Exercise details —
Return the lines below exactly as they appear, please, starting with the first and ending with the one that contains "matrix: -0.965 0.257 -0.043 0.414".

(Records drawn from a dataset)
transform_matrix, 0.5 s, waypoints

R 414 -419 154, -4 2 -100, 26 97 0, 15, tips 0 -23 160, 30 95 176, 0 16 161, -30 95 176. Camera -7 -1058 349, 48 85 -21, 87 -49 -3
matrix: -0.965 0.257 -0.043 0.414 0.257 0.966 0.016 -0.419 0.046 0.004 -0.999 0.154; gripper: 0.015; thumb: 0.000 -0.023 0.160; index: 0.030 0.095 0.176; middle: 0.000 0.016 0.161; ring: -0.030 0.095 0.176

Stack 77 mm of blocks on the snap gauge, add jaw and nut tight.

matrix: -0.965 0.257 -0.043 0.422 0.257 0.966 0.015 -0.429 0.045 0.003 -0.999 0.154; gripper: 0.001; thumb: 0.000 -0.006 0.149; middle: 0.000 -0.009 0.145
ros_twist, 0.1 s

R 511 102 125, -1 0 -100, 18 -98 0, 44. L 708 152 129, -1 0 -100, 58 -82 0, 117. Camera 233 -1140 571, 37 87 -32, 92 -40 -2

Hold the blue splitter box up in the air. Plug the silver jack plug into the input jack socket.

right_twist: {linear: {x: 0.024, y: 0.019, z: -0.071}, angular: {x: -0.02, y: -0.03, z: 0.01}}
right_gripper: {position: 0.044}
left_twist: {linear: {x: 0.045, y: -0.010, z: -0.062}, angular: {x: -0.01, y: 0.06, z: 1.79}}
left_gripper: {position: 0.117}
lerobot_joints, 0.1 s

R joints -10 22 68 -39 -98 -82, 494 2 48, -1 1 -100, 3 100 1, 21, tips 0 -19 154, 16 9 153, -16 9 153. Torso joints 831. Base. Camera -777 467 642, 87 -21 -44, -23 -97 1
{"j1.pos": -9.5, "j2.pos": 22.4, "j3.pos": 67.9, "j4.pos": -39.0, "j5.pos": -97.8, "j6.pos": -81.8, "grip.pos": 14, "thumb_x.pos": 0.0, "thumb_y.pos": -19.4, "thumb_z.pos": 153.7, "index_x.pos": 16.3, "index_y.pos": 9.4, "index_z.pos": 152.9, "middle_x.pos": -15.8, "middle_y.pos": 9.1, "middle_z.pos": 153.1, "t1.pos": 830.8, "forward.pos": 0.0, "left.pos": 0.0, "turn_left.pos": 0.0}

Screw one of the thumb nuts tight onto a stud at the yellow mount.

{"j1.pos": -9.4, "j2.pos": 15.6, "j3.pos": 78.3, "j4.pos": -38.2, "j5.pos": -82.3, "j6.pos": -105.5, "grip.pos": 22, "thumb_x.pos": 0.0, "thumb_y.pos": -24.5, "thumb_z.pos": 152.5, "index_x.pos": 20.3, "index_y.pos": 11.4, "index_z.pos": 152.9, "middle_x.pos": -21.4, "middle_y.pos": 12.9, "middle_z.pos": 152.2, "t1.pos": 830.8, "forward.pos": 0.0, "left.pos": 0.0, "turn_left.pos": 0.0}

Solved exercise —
transform_matrix, 0.5 s, waypoints

R 414 -419 154, -4 2 -100, 26 97 0, 15, tips 0 -23 160, 30 95 176, 0 16 161, -30 95 176. Camera -7 -1058 349, 48 85 -21, 87 -49 -3
matrix: -0.965 0.257 -0.043 0.414 0.257 0.966 0.016 -0.419 0.046 0.004 -0.999 0.154; gripper: 0.015; thumb: 0.000 -0.023 0.160; index: 0.030 0.095 0.176; middle: 0.000 0.016 0.161; ring: -0.030 0.095 0.176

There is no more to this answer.